MM went out of business. It sued JSW for breach of contract, and sued Chapel (and other distributors), along with Nucor, JSW, and another manufacturer.  After a six-week trial, the Southern District of Texas entered judgment for over $150 million for MM, finding that the distributors formed a conspiracy in violation of Section 1 of the Sherman Act to keep steel away from MM, and that the manufacturers knowingly joined that conspiracy.  The distributors settled, leaving Nucor and JSW as the only appellants by the time of the Fifth Circuit’s decision.

The opinion’s analysis began by stating the accepted legal standards in the area.  A Section 1 claim requires proof that the defendants “(1) engaged in a conspiracy (2) that restrained trade (3) in a particular market.”  That proof must “tend[] to exclude the possibility of independent conduct,” which in a refusal-to-deal case such as this one, means showing that the defendants’ conduct is “inconsistent with the manufacturer’s independent self-interest.”

Applying these standards, the court affirmed the liability finding as to JSW.  “The fact that both [distributors’ made . . . threats within several weeks of each other was sufficient evidence for a reasonable juror to conclude that JSW was aware of the horizontal conspiracy to exclude MM from the market.”  Then, when JSW responded by terminating its contract with MM, virtually guaranteeing a suit for breach, “[a] reasonable juror also could have concluded that JSW’s abrupt decision to no longer deal with MM following those threats and JSW’s statements regarding that decision tended to exclude the possibility of conduct that was independent of the distributor’s conspiracy.”  While JSW contended that its actions were motivated by concern about the Chapel lawsuit against MM, the court found that “[a] reasonable juror could have concluded that JSW’s explanation for its supposedly independent refusal to deal was pretextual.”

The court reversed as to Nucor, who had received only one threat, from Chapel.  In response, Nucor introduced evidence that it had an “incumbency practice,” under which it remained loyal to established customers such as Chapel, to maintain a stable supply chain.  The court reasoned that “[e]ven if the jury did not credit this practice, MM did not provide evidence that when Nucor first refused to quote MM, Nucor was aware of an agreement between the distributors to foreclose MM from the market. . . . In fact, at the time Nucor first refused to quote MM, Nucor believed that JSW, its competitor, was supplying MM.”

Returning to JSW, the court observed that “[t]he Supreme Court has consistently held that the per se rule [of antitrust liability] is applicable to group boycotts identical to the boycott alleged in this case.”  JSW argued that in the recent opinion of Leegin Creative Leather Products v.
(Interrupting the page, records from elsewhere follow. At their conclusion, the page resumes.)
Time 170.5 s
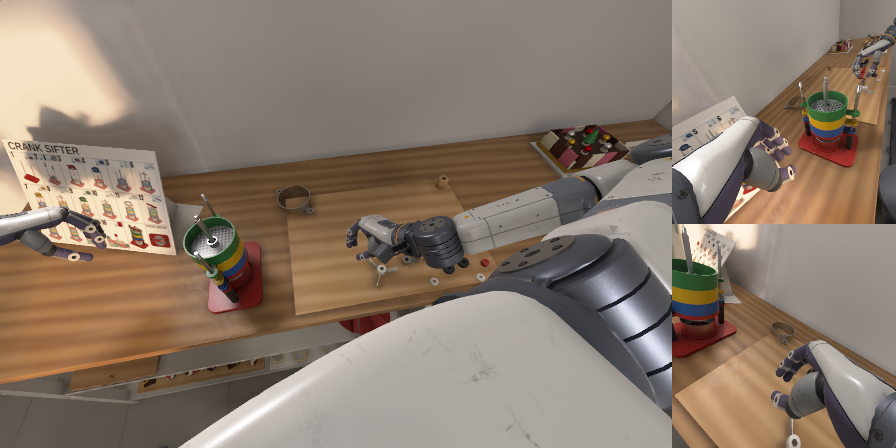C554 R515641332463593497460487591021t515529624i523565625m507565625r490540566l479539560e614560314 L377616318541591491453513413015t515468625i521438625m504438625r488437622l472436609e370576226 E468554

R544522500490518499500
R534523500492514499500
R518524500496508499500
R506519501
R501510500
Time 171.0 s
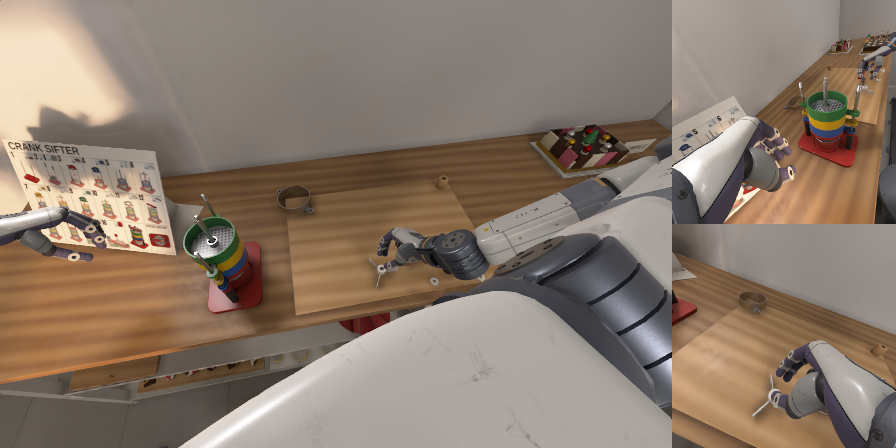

PSKS, 551 U.S. 877 (2007) when the Supreme Court eliminated per se liability for price-setting vertical agreements (i.e, exclusive dealing arrangements), it necessarily did so for horizontal agreements such as the one among distributors in this case.  The court disagreed, concluding: “Purely vertical refusals to deal . . . frequently have procompetitive justifications, such as limiting free riding and increasing specialization.  However, the crux of the group boycotts at issue in the cases in which per se liability has always applied is that members of a horizontal conspiracy use vertical agreements anticompetitively to foreclose a competitor from the market.”  The court concluded by rejecting a challenge to MM’s damage model.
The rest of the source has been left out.